「月子ー!俺の分のノートもついでに出しといて。」

高階蒼空(たかしなそら)は そう言って椎名月子(しいなつきこ)にノートを放り投げた。

「ちょっと!投げないでよね。」
そう言いつつ月子はノートをキャッチする。

「部活行くのに急いでるんだよ。悪いなー。」

蒼空はごめんと謝りながらも 部活に行くために机の上を片付けていた。

「遅いな。先行くぞ。
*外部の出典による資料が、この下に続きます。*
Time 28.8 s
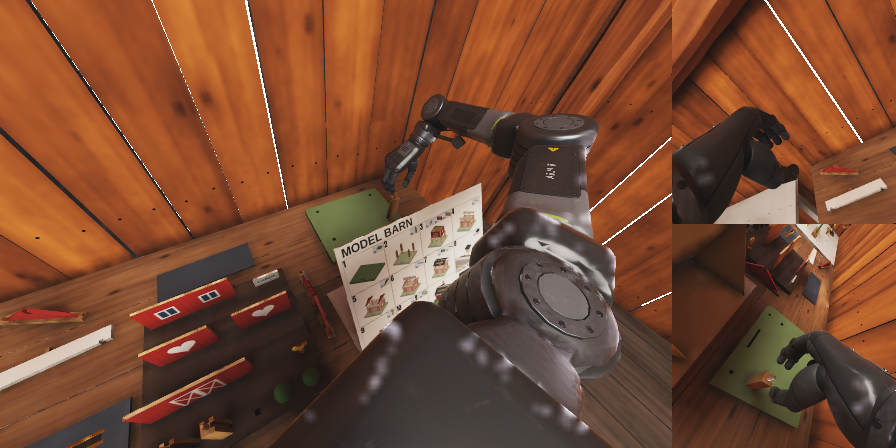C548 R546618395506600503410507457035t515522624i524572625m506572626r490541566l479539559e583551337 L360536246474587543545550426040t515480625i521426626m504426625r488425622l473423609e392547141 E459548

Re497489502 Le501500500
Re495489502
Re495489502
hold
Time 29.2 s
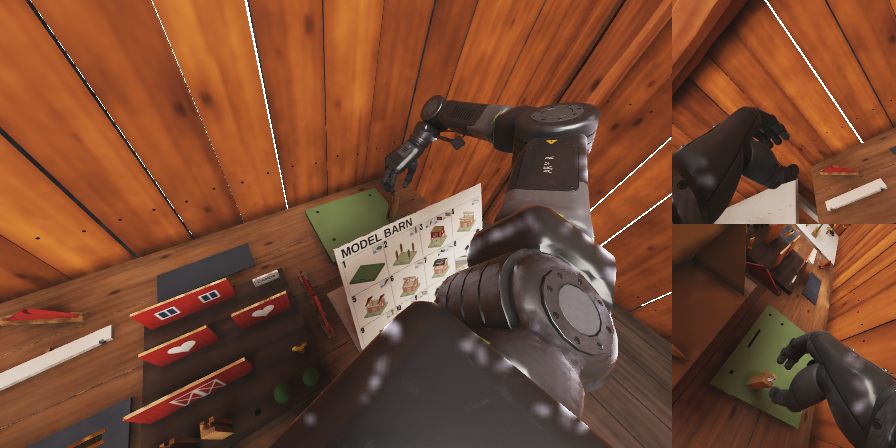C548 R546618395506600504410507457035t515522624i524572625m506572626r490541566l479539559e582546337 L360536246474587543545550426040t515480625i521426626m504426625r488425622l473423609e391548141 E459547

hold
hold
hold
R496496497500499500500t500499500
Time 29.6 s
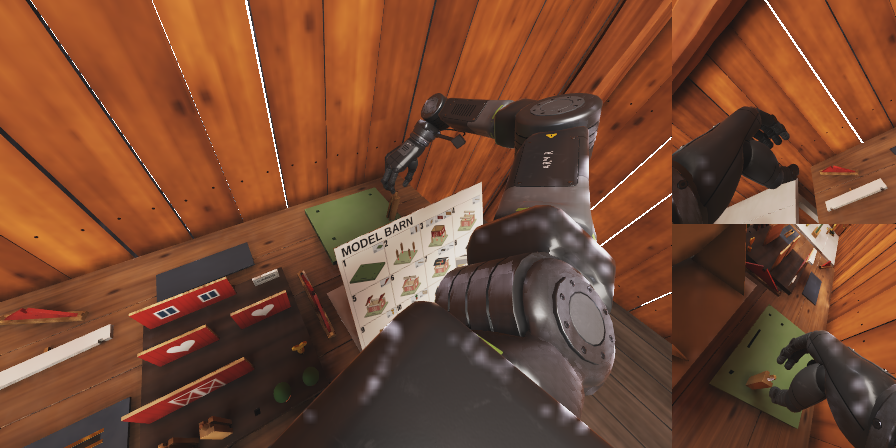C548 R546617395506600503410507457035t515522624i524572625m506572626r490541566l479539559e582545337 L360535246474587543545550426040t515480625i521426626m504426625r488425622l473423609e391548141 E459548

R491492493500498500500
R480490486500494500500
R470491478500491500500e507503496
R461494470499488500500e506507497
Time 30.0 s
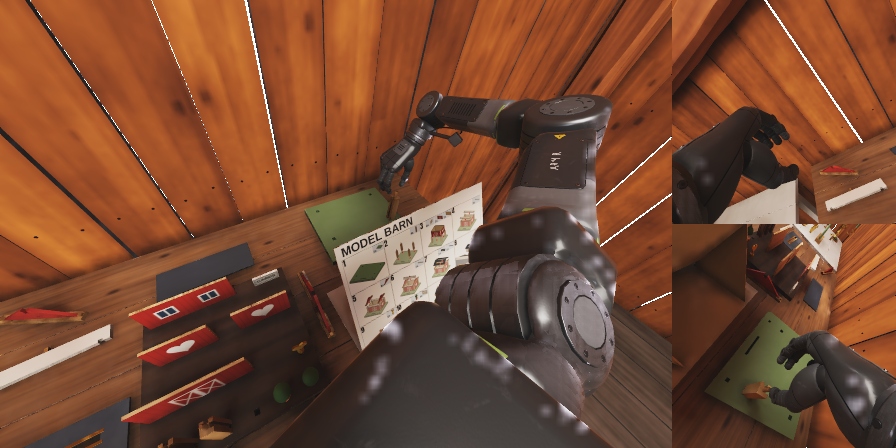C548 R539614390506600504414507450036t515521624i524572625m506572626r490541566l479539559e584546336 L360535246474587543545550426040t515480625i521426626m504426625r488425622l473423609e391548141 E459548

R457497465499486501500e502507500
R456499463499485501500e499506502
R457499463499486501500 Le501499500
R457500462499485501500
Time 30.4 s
」

蒼空に声をかける男子は、幸田太陽(こうだたいよう)。蒼空と同じく陸上部だ。

「待てよー太陽。」

蒼空は慌てて太陽を追いかける。

そんな情景を月子は微笑ましく眺めていた。

高校二年生の放課後のクラスは みんなめいめい忙しそうだった。

月子は教室で、しばらく友達の安藤未奈(あんどうみな)と話していたが、課題の提出物であるノートを職員室に持っていくために 一旦 未奈とのおしゃべりは中断した。

蒼空の分も一緒にノートを持つ。

蒼空とは高校一年生の時から同じクラスで、何でも言い合える仲だった。

職員室を出て、廊下を歩きながらグラウンドを見ると 蒼空と太陽が陸上部の練習をしていた。

しばらく立ち止まってその風景を眺める。

長身の二人は 遠目でもすぐに分かるほど目立っていた。

そういえば 中学の時もこうやって練習風景を見ていたっけ……。

月子と蒼空は同じ中学だった。

月子は中学の時から蒼空をいつも眺めていた。

その当時は話したこともなく、蒼空は月子の存在も知ってなかっただろう。

風の噂で蒼空がこの高校を受験することを知り、月子も頑張って同じ高校を受験して見事合格した。
そして、ようやく『友達』として蒼空と近い関係になったのだ。

蒼空が月子に気付き、手を振る。
月子は 小さく手を振り返す。
おもわず笑顔になる。

こんなふうに関わりあえることが嬉しかった。

毎日 同じ教室で 蒼空の近くにいられることが幸せだった。

月子は教室で待っている未奈の元に急いだ。